Buckyball

Various Locations

Open image gallery

Buckyball is a series of art installations by Leo Villareal Studio that pay homage to the geometric brilliance of Buckminster Fuller. The geometry of the Buckyball’s structure is based on a truncated icosahedron, which is an arrangement of hexagons and pentagons that approximate a spherical form. The largest of these installations to date is located outside the new Stanford Hospital in Palo Alto, California. In this installation, a 30-foot-diameter Buckyball suspends a 20-foot diameter Buckyball within it, which in turn suspends a 10-foot-diameter Buckyball. The resulting geometry creates a stage for the artist’s performance with light and color. CRAFT worked closely with the fabricator, 4th State Metals, along with the artist’s team, to develop components and realize the installation.

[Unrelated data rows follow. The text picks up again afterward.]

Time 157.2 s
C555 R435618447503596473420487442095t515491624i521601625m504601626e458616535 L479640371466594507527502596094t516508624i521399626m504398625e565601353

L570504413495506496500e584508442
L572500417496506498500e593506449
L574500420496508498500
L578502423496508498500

The structural challenge comes from the members and joints subjected to varying loading conditions throughout the sculpture. Details were required to maintain the overall visual appearance while simultaneously increasing strength. The base of the sculpture, for example, was imagined as a solid, shop-fabricated weldment to generate the necessary resistance to loads and minimize deflections. The remaining nodes and elements were site-assembled using mechanical fasteners with variations in quantity and material thickness to allow further gradation for structural performance.

A combination of linear and solid finite elements were used to represent the overall behavior of the sculptures under loading conditions while providing the ability to isolate and analyze highly stressed components. In this example, the assembly of components in the outer buckyball that hangs the inner balls are evaluated and verified for conformance with load combinations that include the effect of seismic activity.